Title page for ETD etd-07072010-161657


Type of Document Master's Thesis
Author Dassey, Adam James
Author's Email Address adasse1@lsu.edu
URN etd-07072010-161657
Title Assessing the Suitability of Coagulation Pretreatment on Poultry Processing Wastewater for Optimized Dissolved Air Flotation
Degree Master of Science in Biological & Agricultural Engineering (M.S.B.A.E.)

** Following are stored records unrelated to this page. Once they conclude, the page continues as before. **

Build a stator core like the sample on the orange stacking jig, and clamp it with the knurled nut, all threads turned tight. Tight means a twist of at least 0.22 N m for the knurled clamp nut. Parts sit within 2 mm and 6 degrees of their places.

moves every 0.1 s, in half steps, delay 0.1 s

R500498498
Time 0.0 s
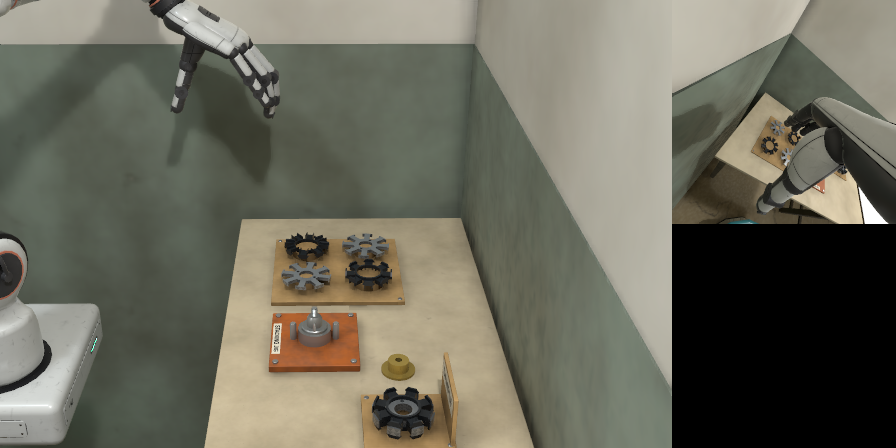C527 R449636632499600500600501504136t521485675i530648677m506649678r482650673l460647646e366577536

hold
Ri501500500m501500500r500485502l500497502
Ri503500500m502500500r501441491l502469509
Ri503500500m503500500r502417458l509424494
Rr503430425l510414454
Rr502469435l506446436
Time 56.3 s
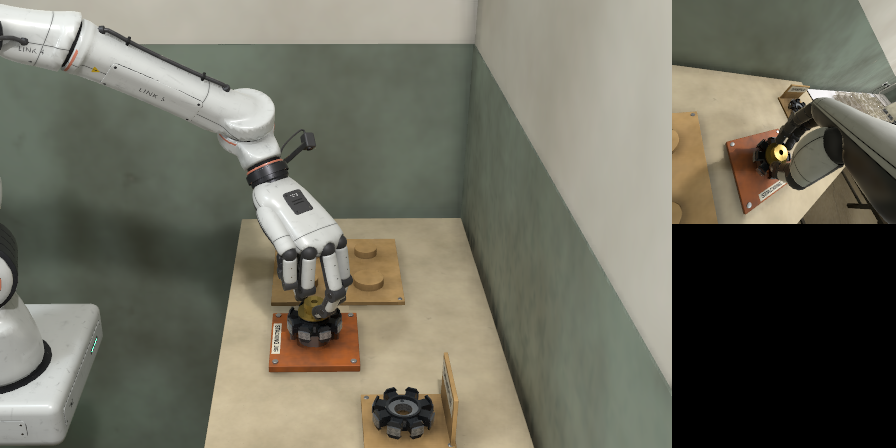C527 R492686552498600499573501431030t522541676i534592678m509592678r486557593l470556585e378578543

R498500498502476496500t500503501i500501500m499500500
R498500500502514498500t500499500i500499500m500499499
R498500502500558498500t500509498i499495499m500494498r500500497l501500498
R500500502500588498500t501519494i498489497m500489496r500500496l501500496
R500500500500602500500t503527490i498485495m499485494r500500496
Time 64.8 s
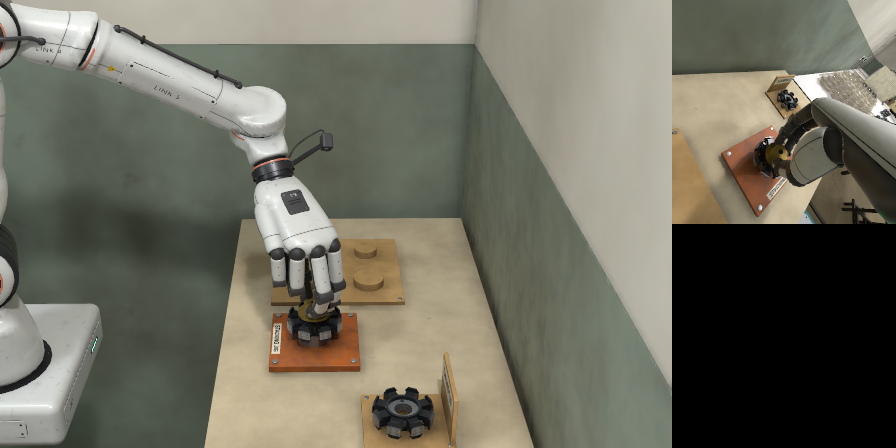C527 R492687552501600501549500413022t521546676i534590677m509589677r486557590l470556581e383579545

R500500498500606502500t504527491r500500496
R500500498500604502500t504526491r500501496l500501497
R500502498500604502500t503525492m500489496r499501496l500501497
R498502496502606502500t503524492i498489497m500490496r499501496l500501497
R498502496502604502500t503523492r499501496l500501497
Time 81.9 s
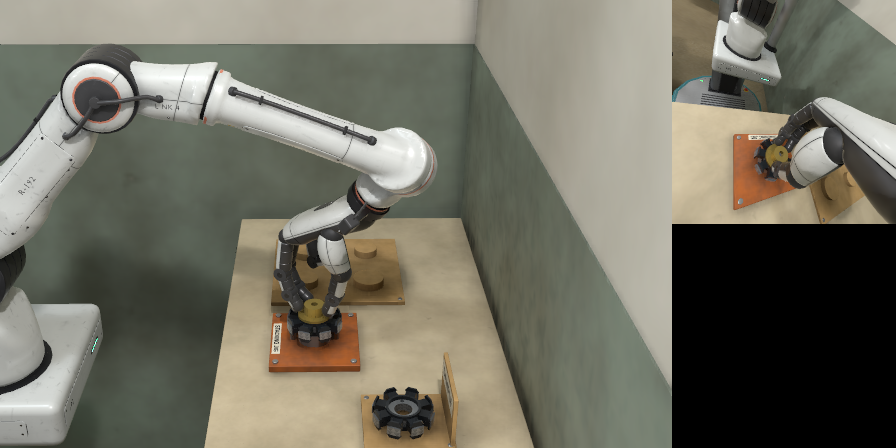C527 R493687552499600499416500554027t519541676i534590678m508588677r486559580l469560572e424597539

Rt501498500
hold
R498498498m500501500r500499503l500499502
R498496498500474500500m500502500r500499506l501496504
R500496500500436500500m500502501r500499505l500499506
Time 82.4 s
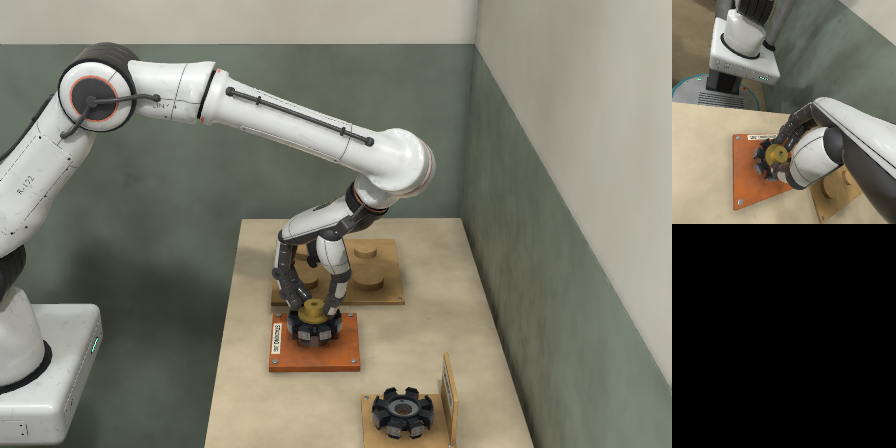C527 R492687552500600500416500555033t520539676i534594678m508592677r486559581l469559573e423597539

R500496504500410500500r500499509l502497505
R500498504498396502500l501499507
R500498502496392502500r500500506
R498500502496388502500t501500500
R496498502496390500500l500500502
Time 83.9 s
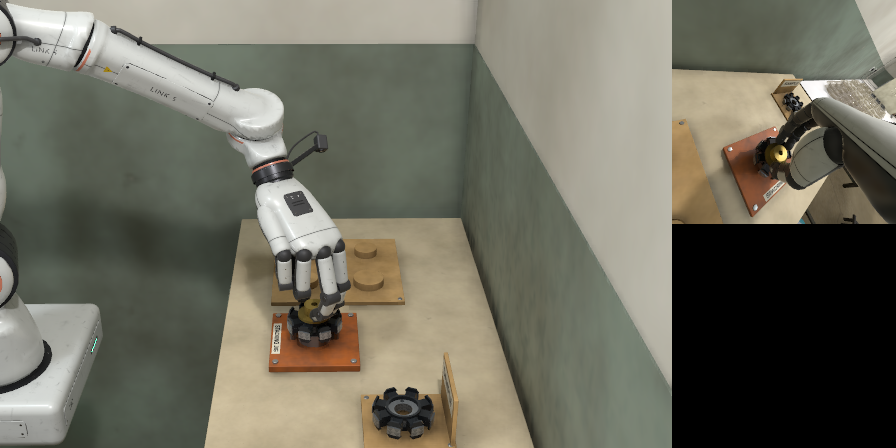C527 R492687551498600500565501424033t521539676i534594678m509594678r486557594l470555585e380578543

Department Biological & Agricultural Engineering
Advisory Committee
Advisor Name Title
Theegala, Chandra Committee Chair
Adrian, Donald Committee Member
Malone, Ronald Committee Member
Keywords
  • poultry processing wastewater
  • coagulation
  • dissolved air flotation
Date of Defense 2010-06-21
Availability unrestricted
Abstract
Eleven metal coagulants and one polyelectrolyte were assessed on their suitability for assisting a dissolved air flotation (DAF) system in treating poultry processing wastewater. The DAF unit was designed to maximize the microbubble production by varying the pressure, temperature, hydraulic retention time, and air flow parameters. The maximum microbubble flow from the designed system produced 30 mL of air per L of water. This value was considered low compared to other systems, but attempts to increase the microbubble volume in the current system beyond this value resulted in the coalescing of microbubbles due to turbulent conditions. Jar tests were used to identify the best coagulant available and were based on the removal efficiency of total suspended solids (TSS) and volatile suspended solids (VSS). These results were compared to increases in water clarity measured by optical density. Preliminary tests determined that a combination of 800 mg/L of ferric chloride and 900 mg/L of Floccin 1115 would provide the best treatment by removing at least 98% of the TSS and 97% of the VSS while providing a 97% increase in water clarity. Final flotation tests displayed that the flocculated particles could be carried to the surface with 40% recycle ratio of the DAF. The resulting supernatant indicated 94.7% increase in clarity ( 1.4%), 97.3% reduction in TSS ( 0.5%), 96.6% reduction in VSS ( 1.1 %), 91% reduction in COD (chemical oxygen demand), and nearly 100% removal of FOGs (fats, oils, and greases). Despite the high removal efficiencies, flotation was found not to be critically necessary for treatment because the high concentration of coagulants caused settling of the flocs to occur just as rapidly. The combination of these two coagulants was also determined impractical, costing nearly twice the current treatment costs of the processing plant. Due to limited alkalinity and excess phosphate in the wastewater, overdosing was a potential issue but could easily be addressed in future work.